Dans ce contexte, Ferrer a exprimé ouvertement qu'il considère les États-Unis comme un partenaire indispensable pour atteindre un avenir libre et prospère pour Cuba, et non comme un ennemi, se démarquant du récit officiel qui présente historiquement Washington comme un adversaire.
Le lundi, dans un message à Díaz-Canel, il a exprimé : "Si vous continuez à opprimer et à réprimer le peuple, ce sera à vous d'assumer la responsabilité de ce qui se passera.

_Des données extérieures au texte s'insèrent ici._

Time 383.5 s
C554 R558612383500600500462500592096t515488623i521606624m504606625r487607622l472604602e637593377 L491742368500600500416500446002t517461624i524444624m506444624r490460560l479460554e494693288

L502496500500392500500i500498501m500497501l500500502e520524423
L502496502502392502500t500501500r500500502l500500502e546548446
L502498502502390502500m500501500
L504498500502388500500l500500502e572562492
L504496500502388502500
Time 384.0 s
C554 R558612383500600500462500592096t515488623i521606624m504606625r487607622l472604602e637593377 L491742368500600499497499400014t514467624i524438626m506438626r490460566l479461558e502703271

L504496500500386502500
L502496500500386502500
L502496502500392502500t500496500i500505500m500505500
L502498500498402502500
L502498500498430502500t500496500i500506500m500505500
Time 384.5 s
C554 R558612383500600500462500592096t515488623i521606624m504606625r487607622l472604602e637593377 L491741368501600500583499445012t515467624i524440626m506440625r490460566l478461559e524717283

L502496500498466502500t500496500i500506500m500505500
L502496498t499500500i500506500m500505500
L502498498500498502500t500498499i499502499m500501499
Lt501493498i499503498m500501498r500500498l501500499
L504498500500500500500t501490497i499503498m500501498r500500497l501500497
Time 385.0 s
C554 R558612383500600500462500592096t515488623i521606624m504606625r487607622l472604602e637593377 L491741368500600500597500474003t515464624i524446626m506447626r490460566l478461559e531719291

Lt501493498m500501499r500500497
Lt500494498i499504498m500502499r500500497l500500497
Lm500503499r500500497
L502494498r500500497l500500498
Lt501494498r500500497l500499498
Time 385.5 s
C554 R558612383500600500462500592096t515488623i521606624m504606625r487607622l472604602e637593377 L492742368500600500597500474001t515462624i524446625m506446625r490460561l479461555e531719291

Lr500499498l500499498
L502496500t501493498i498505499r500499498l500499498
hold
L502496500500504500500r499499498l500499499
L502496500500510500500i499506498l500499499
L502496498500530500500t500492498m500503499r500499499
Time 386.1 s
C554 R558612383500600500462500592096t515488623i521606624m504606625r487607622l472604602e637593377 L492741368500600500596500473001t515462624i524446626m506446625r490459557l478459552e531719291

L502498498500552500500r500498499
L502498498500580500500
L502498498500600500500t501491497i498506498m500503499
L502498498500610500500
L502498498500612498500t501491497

Un peuple asservi souhaite que quelqu'un vienne à son secours, et si c'est les États-Unis qui le font, la grande majorité des Cubains vous en sera reconnaissante. (...) Vous êtes très abusifs envers ce peuple désarmé, mais beaucoup trop lâches pour affronter les États-Unis."
L'idée que les États-Unis pourraient jouer un rôle central dans la reconstruction de Cuba après des décennies de crise économique et de droits a été reprise par des secteurs de l'opposition cubaine et de l'exil, comme un élément clé pour une transition qui inclurait un soutien international et une coopération visant à surmonter la pauvreté, le manque de libertés et les défaillances structurelles qui affectent le pays.
Le rôle de Ferrer dans l'opposition cubaine
José Daniel Ferrer est le fondateur de l'Union Patriotique de Cuba (UNPACU) et a été une figure prominente dans la lutte pro-démocratique de l'île pendant des années, faisant face à des détentions, à l'emprisonnement et à la persécution.
Sa stratégie politique actuelle combine des appels au changement interne avec la recherche de soutien international afin d'accroître la pression politique et morale sur le régime.
Son appel à considérer les États-Unis comme un allié stratégique dans la reconstruction de Cuba représente une étape de plus dans sa vision d'une transition qui inclut la coopération d'acteurs externes engagés en faveur de la démocratie et des droits humains.
Dans ce sens, Ferrer a insisté sur le fait que la libération du peuple cubain passe par une combinaison d'actions internes, d'organisation citoyenne et de relations internationales favorisant l'ouverture politique.